Hubo un tiempo en que no concebía la vida sin ruedas. Y no hablo del automóvil. Me refiero a esos años en que esperaba impaciente la hora marcada para salir de casa y jamás lo hacía sin mis patines naranjas bien atados o montada en mi bicicleta, también del color de la mandarina.
Cuando me obligaban a entrar nuevamente, y me plantaban delante un plato de comida, mi cabeza seguía anclada en los paisajes del barrio y mis pies continuaban sintiendo los efectos del movimiento circular que me había mantenido toda la tarde a cierta distancia del suelo y muy cerca, creía yo, del cielo.

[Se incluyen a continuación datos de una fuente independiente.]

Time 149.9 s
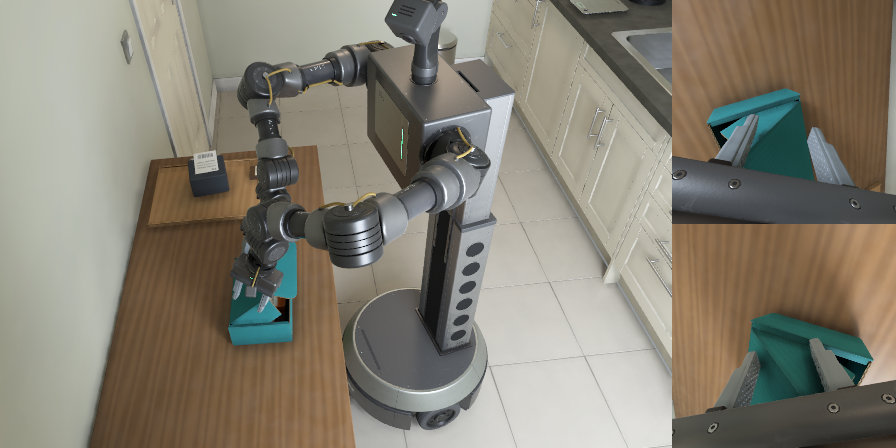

Nunca más anduve en patines y las sucesivas bicicletas que tuve fueron más bonitas pero jamás tuvieron las alas que yo le veía a aquella, la naranja, que mi padre me compró la mañana de un sábado de primavera.
Una, gris, se ganó mi indiferencia adolescente. Años después, otra, esta azul, se fue con un desconocido en una ciudad caótica en la que intenté moverme en dos ruedas contra todos los consejos y advertencias. La última, roja, aún me está esperando bajo el óxido en un piso con un ascensor demasiado estrecho. Me he resignado -compruebo- a una negra y mutilada, que me castiga cada semana, atada al suelo, en un gimnasio.
Pero puede que pronto otra bicicleta se acerque a mi vida. Si vuelvo a tentarme con la idea de recuperar sensaciones infantiles a fuerza de pedalear, seguramente esta vez me inclinaré por una Cittadina, el nuevo invento de dos jóvenes cordobeses de la Córdoba argentina.
¿Las tendrán en naranja?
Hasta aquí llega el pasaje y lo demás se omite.